“Ho un castello nel cuore” di Dodie Smith

“Ho un castello nel cuore” di Dodie Smith

Recensione di Elisabetta Corti

Ho un castello nel cuore

Cassandra Mortmain scrive il suo diario seduta sulla cucina, con i piedi nel lavello. Non è il posto più caldo, ma è abbastanza luminoso per continuare a provare la scrittura veloce nel diario che sta tenendo.

Sono piccole prove per diventare scrittrice. Seguendo i passi di suo padre James il cui romanzo, “Jacob Wrestling” fu oggetto di lettura nelle università americane.

È un peccato che James Mortmain abbia completamente perso la vena artistica. Passa le giornate nella serra del castello ormai in rovina in cui la famiglia Mortmain vive. E’ rimasto anche poco o nulla dei mobili, venduti man mano che ce n’era la necessità.

La famiglia Mortmain, comunque, rimane eccentrica e particolare nonostante la povertà. James, diventato vedovo anni prima, si è risposato con una giovane modella che sente un particolare attaccamento per la natura. Cassandra è la figlia più piccola, appassionata di lettura e scrittura. Rose, è la figlia maggiore un po’ snob, che proprio non accetta di vivere in povertà.

E Stephen, il figlio della donna di servizio, che è stato “adottato” dalla famiglia dal giorno in cui ha perso la madre.

È proprio Cassandra che ci racconta di questa famiglia sgangherata, e della sera in cui tutto cambiò.
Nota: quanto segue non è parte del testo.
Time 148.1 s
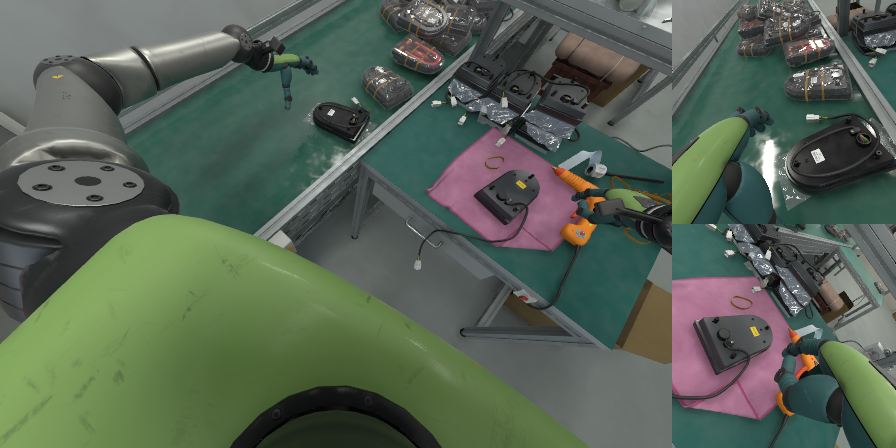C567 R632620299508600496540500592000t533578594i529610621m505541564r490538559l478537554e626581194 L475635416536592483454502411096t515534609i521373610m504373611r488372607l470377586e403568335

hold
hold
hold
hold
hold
La sera in cui un’auto comparve vicino al castello e si impantanò nel fango.

La sera in cui arrivarono i Cotton.

La famiglia Mortmain si trova così a conoscere i loro nuovi padroni di casa. A cui devono anni di affitto che non possono assolutamente permettersi di pagare.

Ma i Cotton non sono venuti per ritirare compensi, sono solo attratti dal castello e forse… anche da quello che contiene.

“Ho un castello nel cuore” è il primo romanzo di Dodie Smith. Scritto mentre si trovava in California con il marito durante la seconda guerra mondiale, si denota la nostalgia dell’autrice per la terra di nascita.

Si viene trasportati nella campagna inglese degli anni 30, anche se i riferimenti temporali sono poco accennati.

Per quanto la scelta del titolo italiano sia abbastanza azzeccata, l’originale (“I capture the castle”) descrive perfettamente il lavoro di Cassandra.

Nei pochi mesi in cui la storia si svolge, infatti, Cassandra cattura e in un certo senso ferma il castello in un fotogramma.

Le vicende che in esso e poco lontano da esso si svolgono, catturano anche Cassandra, che da narratrice si ritrova inevitabilmente protagonista della sua stessa storia.

Se il romanzo si apre con una Cassandra ragazzina, già intelligente ed acuta, esso si chiude con una donna che sta per sbocciare.

Gli avvenimenti toccano tutti i protagonisti del libro, inserendo man mano anche personaggi secondari che fanno però da fondamenta a tutta la storia.

Un romanzo leggero come la primavera che sboccia al castello e alla torre di Belmotte, lasciando alle spalle il gelido inverno.

Un invito a sperare e non disperare, ed a notare quanta incredibile differenza possa fare l’amore.

 

Titolo: Ho un castello nel cuore
Autore: Dodie Smith
Editore: Rizzoli

Puoi acquistare il libro qui.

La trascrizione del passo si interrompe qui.